Here’s the approach I’ve taken:

  • reusing DataminerUK’s infinite-interns model as a starting point, I’m using vagrant to build and provision a VM using puppet. At the moment I have duplicate setups for two different Linux base boxes (precise64 and raring64. The plan is to move to the latest Ubuntu LTS.) I really should have a single setup with the different machine setups called by name from a single Vagrantfile. I think.
  • The puppet provisioner builds the box from a minimal base and starts the services running. It’s aggressive on updates. The precise64 box is running python 2.7 and the raring64 box 3.3. Getting pip3 running in the raring box was a pain, and I don’t know how to tell puppet to use the pip3 thing I eventually installed to update. At the moment I fudge with:
    exec { "pip3-update":
    command => "/usr/local/bin/pip3 install --upgrade pip"
    }

    but it breaks because I’m not convinced that is always the right path (I’d like to hedge on /usr/bin:/usr/local/bin), or that pip3 is actually installed when I try to exec it… I think what I really want to do is something like
    package {
    [
    JUST UPGRADE YOURSELF, PLEASE
    ]: ensure => latest,
    provider => 'pip3';
    }

    with an additional dependency check (=>) that pip3 has been installed first, and from all the other pip3 installs that pip3 has been upgraded first.
  • The IPython notebook is started by a config shell script called from puppet. I think I’m also using a config script to set up a user and test tables in Postgres (though I plan to move to the puppet extension as soon as I can get round to reading the docs/finding out how to do it).
  • There are times when a server needs restarting. At the moment I have to run vagrant provision to do that – or even vagrant halt;vagrant up, which means it also runs the updates. It’d be nice to just be able to run the bits that restart the services (the DBMS’, IPython notebook etc) without doing any of the package updates, installs, checks etc.
  • We need a tool to check whether services are running on the necessary ports to help debugging without requiring a user to SSH into the VM; I’ve also fixed on default ports. We really need to change ports if a default port is being used to a free port and then somehow tell the IPython notebook scripts which port each service is running on. With vagrant letting you run a VM from within a particular directory, being able to know what VMs are being run and from where, wherever vagrant on host started them, would be useful.
  • I don’t use a configurator for the postgres db (it needs seeding with some example tables) but should do – on my to do list is to look at https://github.com/puppetlabs/puppetlabs-postgresql . Similarly for mongo db – and perhaps https://github.com/puppetlabs/puppetlabs-mongodb
  • To make use of python-nvd3, suggested route is to use bower. I got the npm package manager to work but have failed to find a way of installing any actual packages [issue].

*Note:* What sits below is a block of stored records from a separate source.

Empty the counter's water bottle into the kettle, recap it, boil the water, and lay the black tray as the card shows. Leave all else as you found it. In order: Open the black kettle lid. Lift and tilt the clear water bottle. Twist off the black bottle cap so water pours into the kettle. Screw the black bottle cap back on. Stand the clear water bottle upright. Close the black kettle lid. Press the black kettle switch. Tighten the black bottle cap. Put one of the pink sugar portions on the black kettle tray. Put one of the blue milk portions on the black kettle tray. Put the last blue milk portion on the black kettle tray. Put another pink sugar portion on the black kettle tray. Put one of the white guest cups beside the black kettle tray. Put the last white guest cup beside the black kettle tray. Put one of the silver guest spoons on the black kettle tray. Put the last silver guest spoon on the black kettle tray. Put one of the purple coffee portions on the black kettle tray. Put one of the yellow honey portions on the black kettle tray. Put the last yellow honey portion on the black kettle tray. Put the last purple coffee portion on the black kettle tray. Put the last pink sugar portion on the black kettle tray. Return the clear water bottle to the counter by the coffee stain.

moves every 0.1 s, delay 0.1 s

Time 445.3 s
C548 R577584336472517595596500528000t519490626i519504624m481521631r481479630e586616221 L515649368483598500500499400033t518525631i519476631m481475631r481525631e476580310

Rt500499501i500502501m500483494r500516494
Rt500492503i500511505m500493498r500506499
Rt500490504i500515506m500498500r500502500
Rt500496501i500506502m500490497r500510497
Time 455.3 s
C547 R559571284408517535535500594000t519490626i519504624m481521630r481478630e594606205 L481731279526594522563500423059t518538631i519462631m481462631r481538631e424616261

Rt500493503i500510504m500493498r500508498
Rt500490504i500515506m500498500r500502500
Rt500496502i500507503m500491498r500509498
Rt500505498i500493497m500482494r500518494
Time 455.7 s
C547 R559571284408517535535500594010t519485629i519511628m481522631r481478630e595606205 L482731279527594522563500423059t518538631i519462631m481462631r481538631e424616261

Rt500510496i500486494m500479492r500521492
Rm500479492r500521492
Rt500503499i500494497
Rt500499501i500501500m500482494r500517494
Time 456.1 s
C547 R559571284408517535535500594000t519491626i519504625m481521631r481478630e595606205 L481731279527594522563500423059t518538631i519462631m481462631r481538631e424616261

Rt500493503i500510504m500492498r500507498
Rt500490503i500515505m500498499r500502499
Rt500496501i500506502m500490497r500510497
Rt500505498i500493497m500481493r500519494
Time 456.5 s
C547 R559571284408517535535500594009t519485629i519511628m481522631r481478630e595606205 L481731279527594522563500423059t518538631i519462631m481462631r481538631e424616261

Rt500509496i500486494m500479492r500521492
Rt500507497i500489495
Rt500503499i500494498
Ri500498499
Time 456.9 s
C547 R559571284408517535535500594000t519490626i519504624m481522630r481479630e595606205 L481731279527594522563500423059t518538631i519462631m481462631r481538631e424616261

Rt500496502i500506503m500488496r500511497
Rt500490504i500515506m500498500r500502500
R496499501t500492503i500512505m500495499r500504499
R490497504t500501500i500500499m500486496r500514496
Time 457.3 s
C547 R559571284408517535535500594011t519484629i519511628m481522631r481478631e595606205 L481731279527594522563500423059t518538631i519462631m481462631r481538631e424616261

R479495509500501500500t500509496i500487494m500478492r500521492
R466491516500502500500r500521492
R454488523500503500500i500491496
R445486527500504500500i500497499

Issues to date, aside from things like port clashes and all manner of f**k ups because I distributed a README with an error in it and folk tried to follow it rather than patches posted elsewhere, have been impeded by not having a good way of logging and sharing errors. OU network issues have also contributed to the fun. I always avoid the OU staff network, but nothing seems to work on that. I suspect this is a proxy issue, but I’m unwilling to invest any time exploring it or how to config the VM to cope (no-one else has offered to go down this rat hole). Poxy proxies could well be an issue for some students, but I’m not sure what the best way forward is. Cloud hosted VMs?!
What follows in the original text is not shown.